Her husband was weeding one of the flowerbeds. He came across.

‘Another one,’ she said.

They watched the bee together. A blade of grass was almost too much for
it to negotiate. It managed a few more centimetres, then stopped.

‘What is happening?’ she said.

‘I don’t know,’ he said, ‘but it’s not good. Not for the bees, not for us.’

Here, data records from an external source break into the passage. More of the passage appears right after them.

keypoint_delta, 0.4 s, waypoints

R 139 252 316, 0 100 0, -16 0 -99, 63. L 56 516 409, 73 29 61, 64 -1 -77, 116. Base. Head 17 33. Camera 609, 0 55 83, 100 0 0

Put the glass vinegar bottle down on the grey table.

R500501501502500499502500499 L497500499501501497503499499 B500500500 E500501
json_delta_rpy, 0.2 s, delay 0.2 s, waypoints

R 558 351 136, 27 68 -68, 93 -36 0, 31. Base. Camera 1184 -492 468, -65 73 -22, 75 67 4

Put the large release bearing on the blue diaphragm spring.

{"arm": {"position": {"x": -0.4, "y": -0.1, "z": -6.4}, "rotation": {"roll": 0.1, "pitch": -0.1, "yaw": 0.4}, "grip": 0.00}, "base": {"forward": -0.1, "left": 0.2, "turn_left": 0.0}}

The apple tree was covered in blossom. But it had been like that last year, and they hadn’t had a single apple from it. Not one. It had been a bad year for fruit generally. People had blamed the rain, the cold, the lack of sun, but what if there weren’t enough bees? What if there simply weren’t enough pollinators left to do the work?

The bee hadn’t moved for a minute. He bent and touched it with the tip of his finger.

‘Don’t,’ she said. ‘Don’t torment it.’

‘No,’ he said. ‘I wanted to help, that’s all.’

He stood up, shaking his head. She reached for his hand.